Господи Боже, из‑за этого несостоявшегося изгнания мне и надлежит сейчас надеть штаны и идти на встречу с Магнустом. Ибо из‑за предполагавшегося изгнания мне и пришлось познакомиться с его дедом — рабби Элиэйзером Нанносом… Пора надевать штаны. Штаники вы мои серенькие, брючата мои фланелевые, порты вы мои, у Ив Сен‑Лорана домотканые! Куда запропастились?
Не могли же вы исчезнуть в небытие вместе с моими форменными темно‑синими бриджами с голубым кантом. Пропали в пропасти времен мои бриджи вместе с щегольским полковничьим мундиром с набивными ватными плечами. Не жалел я никогда денег на одежку — не унижался ношением казенных кителей. Мне форму шил выдающийся портняга — рижский еврей Яшка Гайер. Ах, хорошо шил!

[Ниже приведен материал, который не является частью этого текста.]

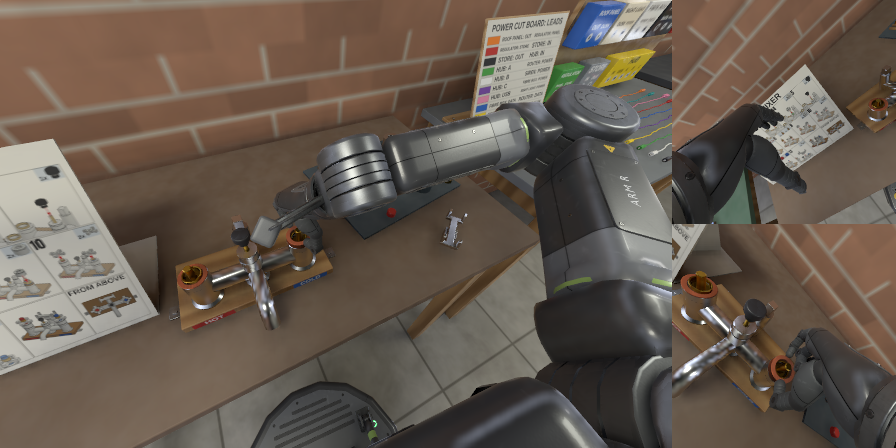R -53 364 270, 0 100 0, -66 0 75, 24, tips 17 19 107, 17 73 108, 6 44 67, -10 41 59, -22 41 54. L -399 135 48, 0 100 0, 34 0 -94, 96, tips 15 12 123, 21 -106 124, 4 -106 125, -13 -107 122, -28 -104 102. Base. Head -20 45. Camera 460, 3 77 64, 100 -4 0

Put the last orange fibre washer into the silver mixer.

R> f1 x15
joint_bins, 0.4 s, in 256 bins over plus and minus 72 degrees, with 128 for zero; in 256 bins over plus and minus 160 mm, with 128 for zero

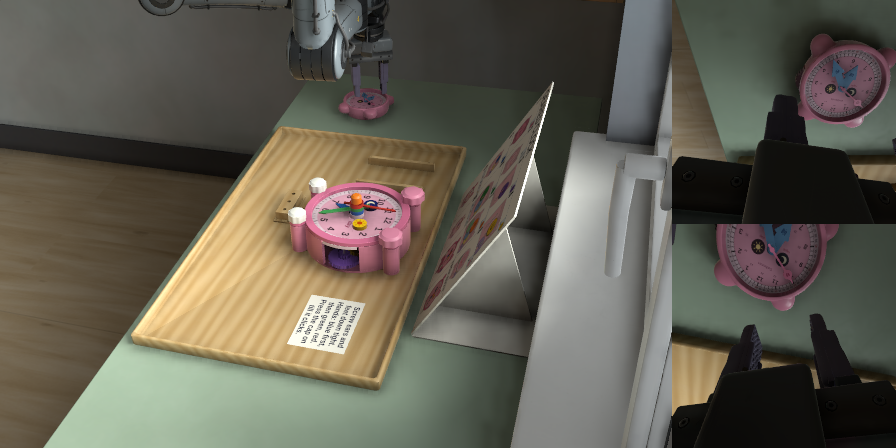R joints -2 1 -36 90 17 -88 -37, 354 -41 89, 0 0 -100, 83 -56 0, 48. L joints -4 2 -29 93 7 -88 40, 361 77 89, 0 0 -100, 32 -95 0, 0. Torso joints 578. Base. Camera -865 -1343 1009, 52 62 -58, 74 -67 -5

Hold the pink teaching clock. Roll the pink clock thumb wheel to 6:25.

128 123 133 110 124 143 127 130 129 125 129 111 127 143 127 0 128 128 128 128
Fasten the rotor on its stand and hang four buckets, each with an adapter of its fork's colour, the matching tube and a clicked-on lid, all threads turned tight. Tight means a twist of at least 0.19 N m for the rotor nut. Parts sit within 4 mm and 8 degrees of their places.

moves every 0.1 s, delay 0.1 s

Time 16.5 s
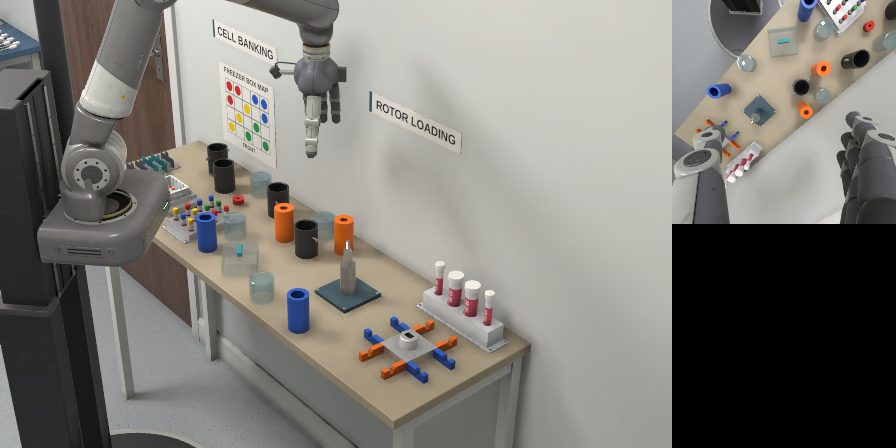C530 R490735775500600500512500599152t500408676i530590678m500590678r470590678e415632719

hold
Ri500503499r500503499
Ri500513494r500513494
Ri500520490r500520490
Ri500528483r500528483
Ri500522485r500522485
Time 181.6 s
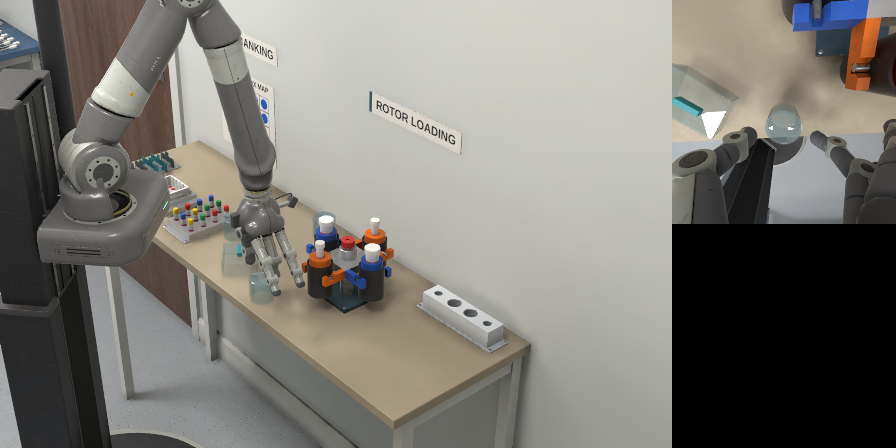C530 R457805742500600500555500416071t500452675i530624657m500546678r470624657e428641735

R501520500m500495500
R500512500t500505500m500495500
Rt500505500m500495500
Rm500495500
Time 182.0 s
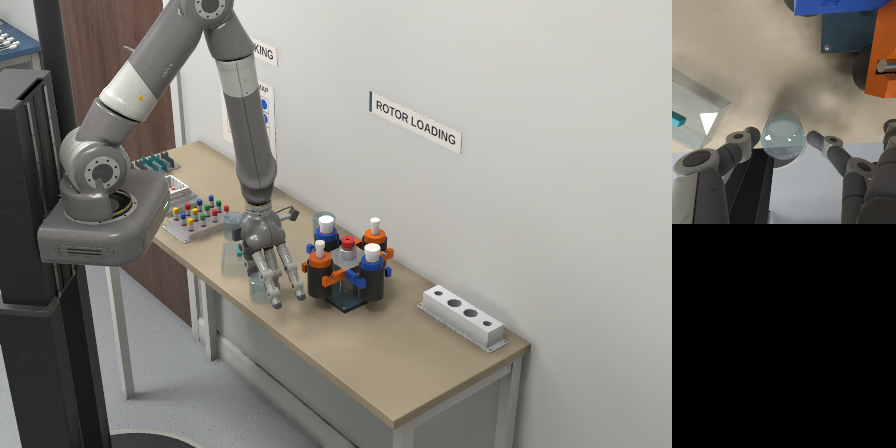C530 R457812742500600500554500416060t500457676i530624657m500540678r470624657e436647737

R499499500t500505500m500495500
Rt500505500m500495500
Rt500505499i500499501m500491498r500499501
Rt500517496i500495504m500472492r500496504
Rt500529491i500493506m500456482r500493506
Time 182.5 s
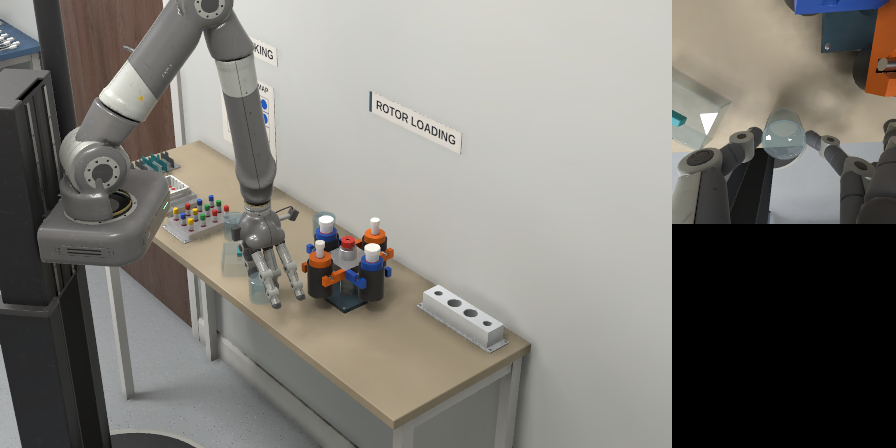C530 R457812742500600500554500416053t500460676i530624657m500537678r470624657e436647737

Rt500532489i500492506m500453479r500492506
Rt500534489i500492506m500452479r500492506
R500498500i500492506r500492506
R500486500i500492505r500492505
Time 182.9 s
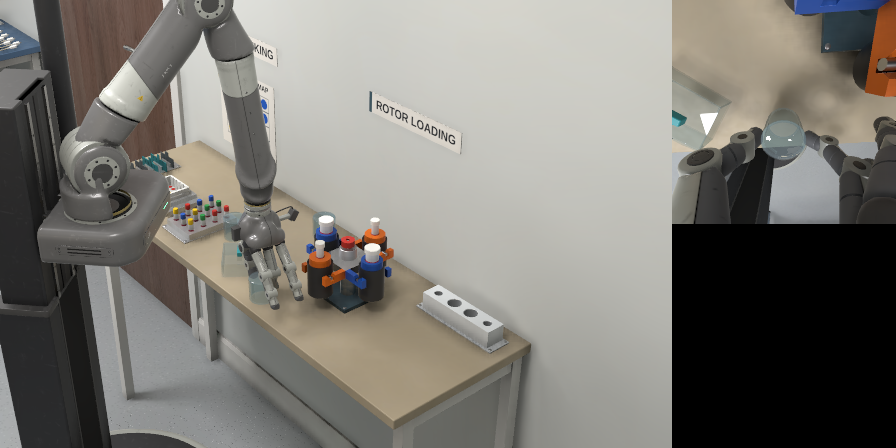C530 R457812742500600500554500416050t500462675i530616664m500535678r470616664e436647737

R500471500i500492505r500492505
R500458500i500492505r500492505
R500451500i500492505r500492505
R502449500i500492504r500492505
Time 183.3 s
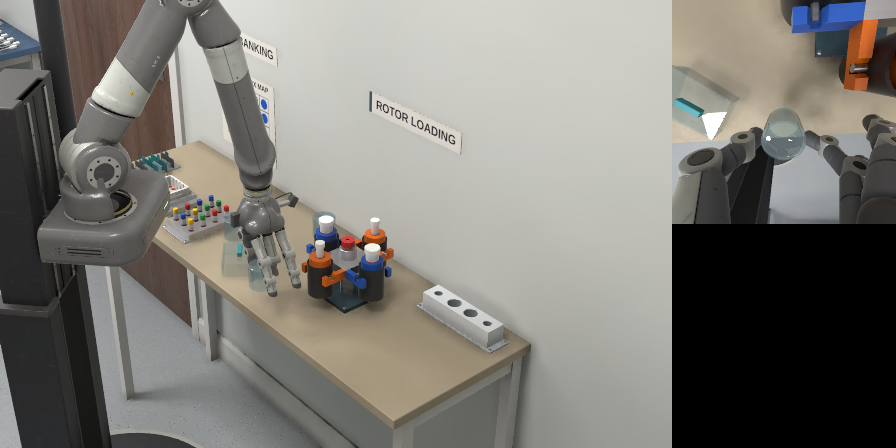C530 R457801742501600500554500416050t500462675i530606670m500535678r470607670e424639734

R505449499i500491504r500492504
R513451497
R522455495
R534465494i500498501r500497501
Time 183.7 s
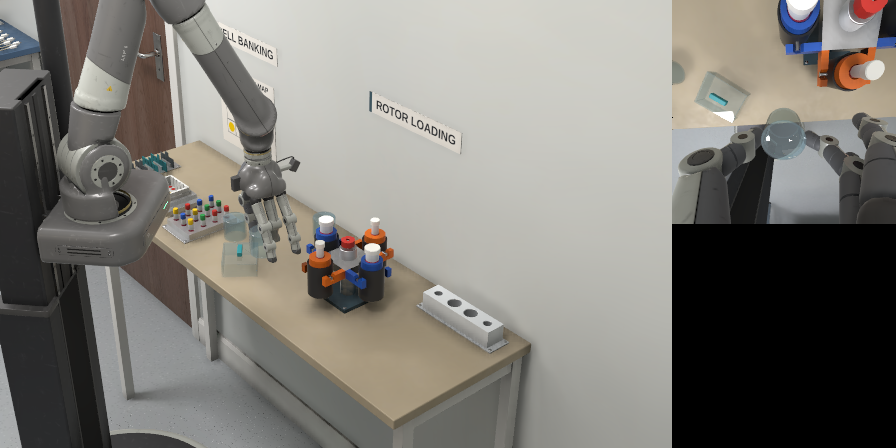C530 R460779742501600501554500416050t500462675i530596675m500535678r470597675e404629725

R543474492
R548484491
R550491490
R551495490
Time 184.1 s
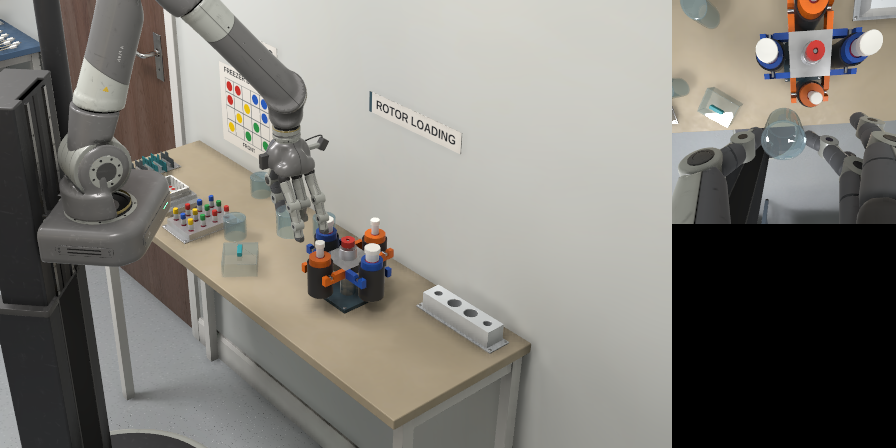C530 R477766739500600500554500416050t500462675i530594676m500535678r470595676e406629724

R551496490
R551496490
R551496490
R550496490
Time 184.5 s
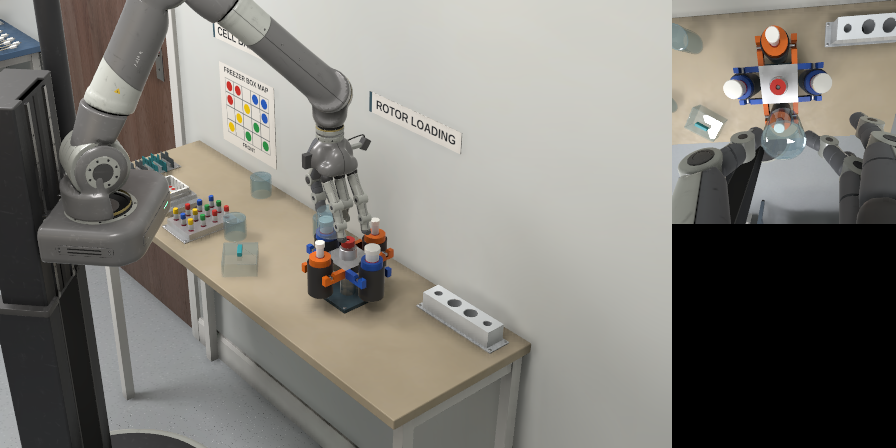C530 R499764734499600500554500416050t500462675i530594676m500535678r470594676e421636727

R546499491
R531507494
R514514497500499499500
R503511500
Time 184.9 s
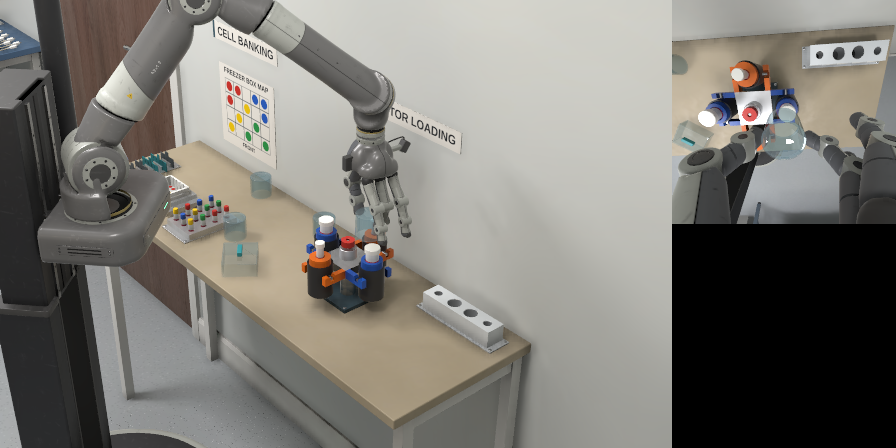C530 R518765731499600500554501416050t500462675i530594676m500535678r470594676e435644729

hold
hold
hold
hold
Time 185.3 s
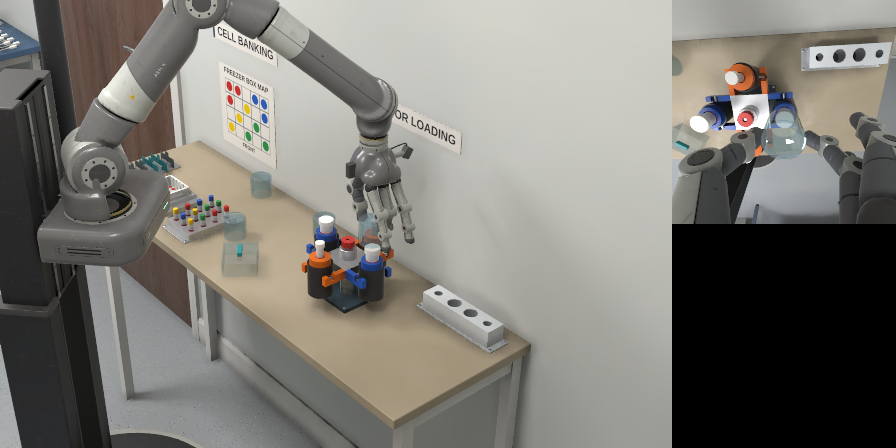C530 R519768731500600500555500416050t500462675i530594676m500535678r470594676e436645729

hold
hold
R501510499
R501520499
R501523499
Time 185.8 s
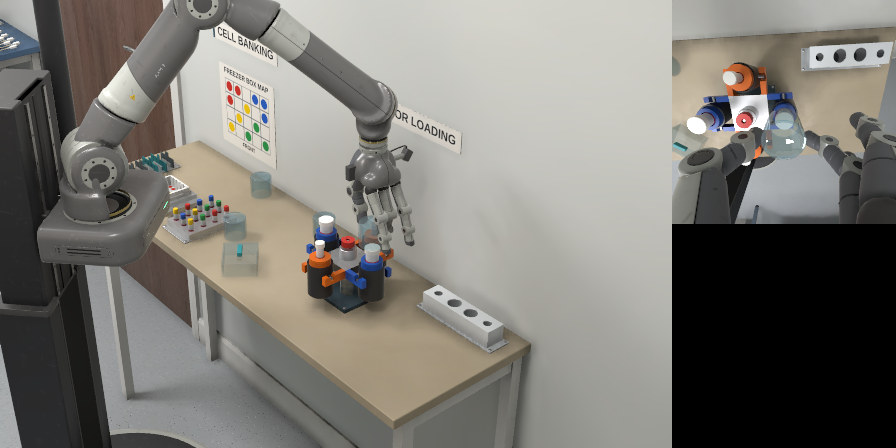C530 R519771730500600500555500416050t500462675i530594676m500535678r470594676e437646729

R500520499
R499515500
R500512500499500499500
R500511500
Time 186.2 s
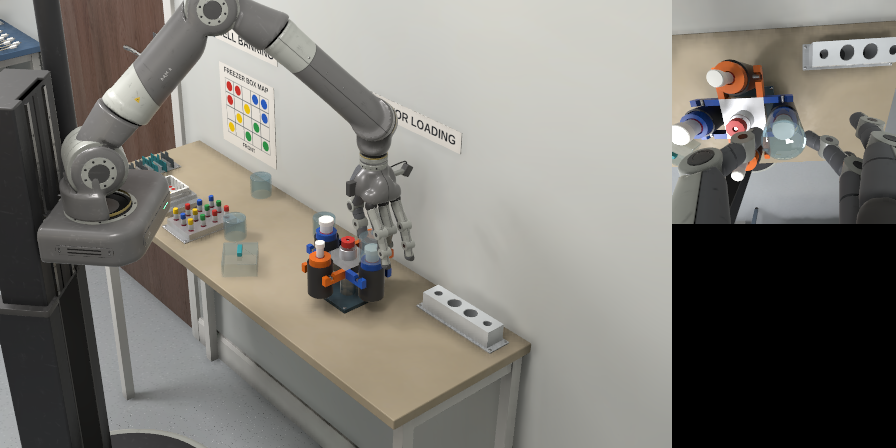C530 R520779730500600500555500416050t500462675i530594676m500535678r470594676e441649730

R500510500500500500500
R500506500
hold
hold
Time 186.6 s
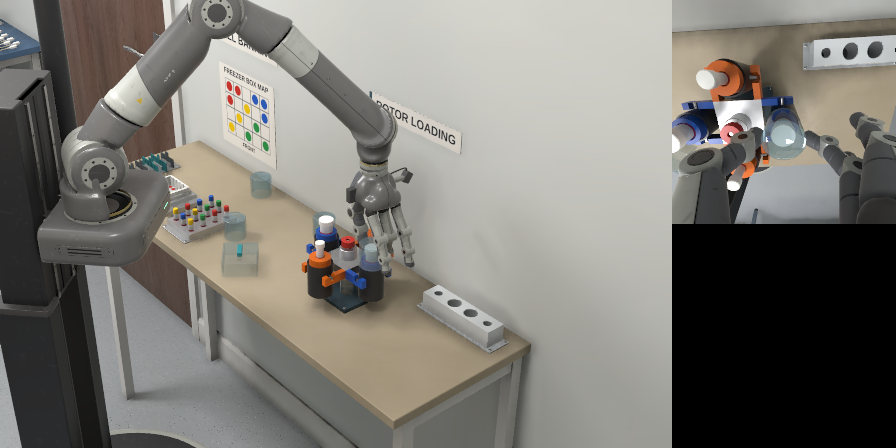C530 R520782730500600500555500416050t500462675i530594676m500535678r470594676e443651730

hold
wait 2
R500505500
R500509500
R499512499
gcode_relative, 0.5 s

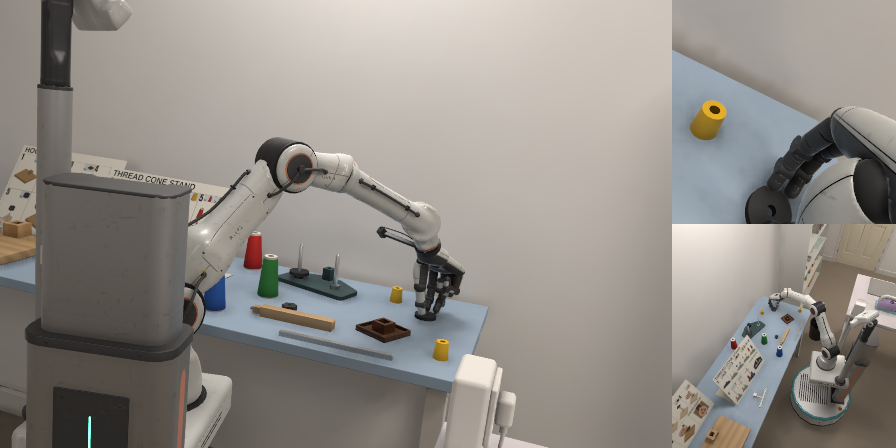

По— настоящему работал ‑как сейчас уже никто не работает. Ибо старался не за совесть, а за страх! Страха иудейского ради ткань этот еврюга пластал, ласкал, лепил — я себя впечатывал в защитного цвета френчик без складочки, без морщиночки. Не так давно встретил я на улице Яшку Гайера. Старый стал, жалуется, что работы нет: никто больше не шьет костюмов. Все мои клиенты или умерли, или уехали отсюда, или носят заграничное. Как вы, например… Не пример я тебе, Яшка. Ничего ты не понимаешь, глупый портняжка. Мой карденовский твидовый пиджак — внук давно истлевшего, сшитого на заказ полковничьего мундира. Его правопреемник. Наследник и законный представитель. Как галстук Тревира. А телячьей паленой кожи башмаки фирмы «ЕТ» — воспитанные элегантные потомки моих до черного сияния наблищенных хромовых сапог. И вместо копны чуть вьющихся темно‑русых волос — аккуратная стрижка «Сасон видаль», прикрывающая намечающуюся на затылке плешь, которой так стесняется моя славная женушка Марина… Да и сам‑то я, застенчивый деликатный интеллектуал, вялый безобидный тихоня, — отдаленный мутант, неузнаваемый последыш моего далекого пращура — полковника П. Е. Хваткина, старшего оперуполномоченного по особо важным делам при министре государственной безопасности. И ты, в ухо, в рог долбанный Магнуст, не буди во мне голос предка, не тревожь моего анабиозно‑спящею зверя, не заставляй переобувать мягкую обувь «ЕТ» на подкованные сапоги‑прохоря!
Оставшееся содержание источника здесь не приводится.